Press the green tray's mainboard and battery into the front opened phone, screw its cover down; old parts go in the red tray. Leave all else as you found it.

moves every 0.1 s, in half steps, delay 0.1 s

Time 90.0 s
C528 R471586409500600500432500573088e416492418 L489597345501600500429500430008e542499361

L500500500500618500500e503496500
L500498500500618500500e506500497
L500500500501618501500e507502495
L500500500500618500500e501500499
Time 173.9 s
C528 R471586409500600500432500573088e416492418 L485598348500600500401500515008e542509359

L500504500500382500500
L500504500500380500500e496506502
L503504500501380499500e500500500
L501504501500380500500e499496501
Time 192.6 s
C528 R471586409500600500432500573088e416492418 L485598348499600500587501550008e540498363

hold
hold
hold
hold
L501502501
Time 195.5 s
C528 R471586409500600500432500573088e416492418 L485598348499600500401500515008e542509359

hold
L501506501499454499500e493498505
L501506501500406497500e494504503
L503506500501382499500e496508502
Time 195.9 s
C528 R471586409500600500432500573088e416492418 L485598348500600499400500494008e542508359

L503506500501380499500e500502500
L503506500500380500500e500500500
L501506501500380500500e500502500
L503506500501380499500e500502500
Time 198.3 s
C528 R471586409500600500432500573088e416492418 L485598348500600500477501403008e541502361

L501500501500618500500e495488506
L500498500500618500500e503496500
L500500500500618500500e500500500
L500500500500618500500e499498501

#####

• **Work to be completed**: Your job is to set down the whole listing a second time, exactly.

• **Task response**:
Press the green tray's mainboard and battery into the front opened phone, screw its cover down; old parts go in the red tray. Leave all else as you found it.

moves every 0.1 s, in half steps, delay 0.1 s

Time 90.0 s
C528 R471586409500600500432500573088e416492418 L489597345501600500429500430008e542499361

L500500500500618500500e503496500
L500498500500618500500e506500497
L500500500501618501500e507502495
L500500500500618500500e501500499
Time 173.9 s
C528 R471586409500600500432500573088e416492418 L485598348500600500401500515008e542509359

L500504500500382500500
L500504500500380500500e496506502
L503504500501380499500e500500500
L501504501500380500500e499496501
Time 192.6 s
C528 R471586409500600500432500573088e416492418 L485598348499600500587501550008e540498363

hold
hold
hold
hold
L501502501
Time 195.5 s
C528 R471586409500600500432500573088e416492418 L485598348499600500401500515008e542509359

hold
L501506501499454499500e493498505
L501506501500406497500e494504503
L503506500501382499500e496508502
Time 195.9 s
C528 R471586409500600500432500573088e416492418 L485598348500600499400500494008e542508359

L503506500501380499500e500502500
L503506500500380500500e500500500
L501506501500380500500e500502500
L503506500501380499500e500502500
Time 198.3 s
C528 R471586409500600500432500573088e416492418 L485598348500600500477501403008e541502361

L501500501500618500500e495488506
L500498500500618500500e503496500
L500500500500618500500e500500500
L500500500500618500500e499498501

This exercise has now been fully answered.